To the early medieval mind, the universe of Augustine was static and unchanging. The world had been made for the edification of man in order to bring him closer to God. It had no other purpose. Nature was inscrutable and there was nothing to be gained from its study. All that mattered was preparation for the next life. The attitude towards the natural world was at best apathetic, more often deeply pessimistic. Objects of everyday reality were meaningless except as symbols of God’s incomprehensible design.

Into this backward-looking, ritualistic, rigidly structured life, the growing economic forces at work in the new towns brought stress. As the trade in surplus goods increased, merchants found that the raw materials they needed were controlled by feudal lords who neither understood nor cared about commerce. Transportation of goods through their lands was both dangerous and costly. Alternative sites for commerce had to be found and the towns seemed to offer the best alternative.

Free from the feudal bonds of the countryside, the urban dweller was envied by his peasant counterpart. ‘Stadtluft macht frei’ (the air of the town makes you free), they said in eleventh-century Germany, because after a statutory period of residence there a serf would automatically become a freedman. Soon enough the townspeople, with their economic strength and their craftsmen supported by the general surplus, began to demand from kings and emperors those statutes which would reinforce their freedom in law. Merchants who had no place in the feudal pyramid of serf, knight, priest and king now had the money to buy social status.

As the aristocrats began to commute their serfs’ dues from service to cash, money began to weaken the old social structure. Ambition began to express itself in outward show. ‘It is too easy to change your station now,’ complained the Italian, Thomasin of Zirclaria. ‘Nobody keeps his place!’ The word ‘ambition’ took on common usage for the first time.

The wheel of fortune makes its appearance. As Dame Fortune spins the wheel, the fortunes of the ambitious rise and fall.

In this fourteenth-century Catalan wall-painting a Jew is shown wearing the distinctive yellow circle which all Jews were forced by law to wear sewn on their outdoor clothing.

The new supply of cash brought a critical change in the position of the monarch. Until now, his ability to raise revenue had been limited by the nature of the feudal contract between him and his baronial vassals. These contracts had been drawn up at a time when there was little or no cash, and dues were paid in military service or certain forms of aid. Moreover, the king had not been able to by-pass his aristocrats and speak direct to their vassals because in doing so he would have infringed their rights. This inability to raise revenue had hampered central government, but the increasing cash in circulation now strengthened the king’s position, enabling him to raise taxes whenever he chose without upsetting the old land-and-service contract.

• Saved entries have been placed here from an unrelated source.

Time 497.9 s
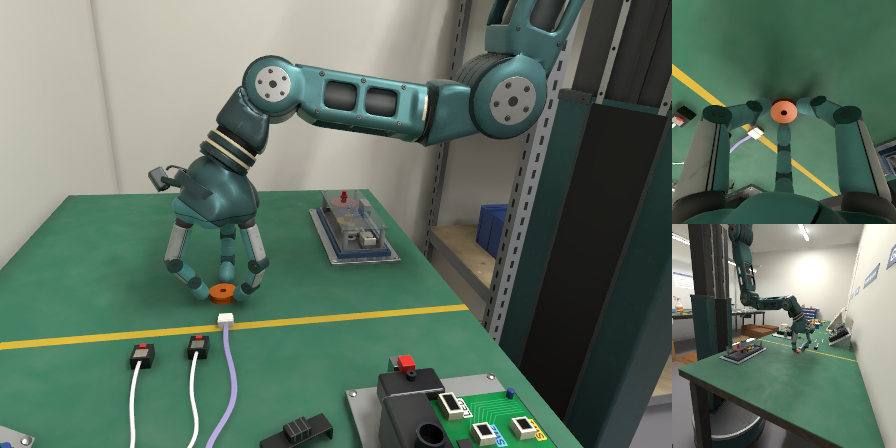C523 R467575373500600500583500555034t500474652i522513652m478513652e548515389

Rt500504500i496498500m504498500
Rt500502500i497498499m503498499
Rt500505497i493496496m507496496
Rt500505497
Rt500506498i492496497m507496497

Money also made longer journeys possible. As the forest roads became more secure, craftsmen and especially builders were encouraged to travel. Architectural styles spread and became more uniform. It was at this time too that anti-Semitism, previously rare, began to increase. Money-lending, which was forbidden by the Christian Church, was permitted under Jewish law, and the Jews, prevented from owning land, turned to the new business currency. Many of them grew rich and were resented.

The towns in which all this brawling dynamic activity took place were for the most part built round a large open square, the houses terraced, with gardens at the rear.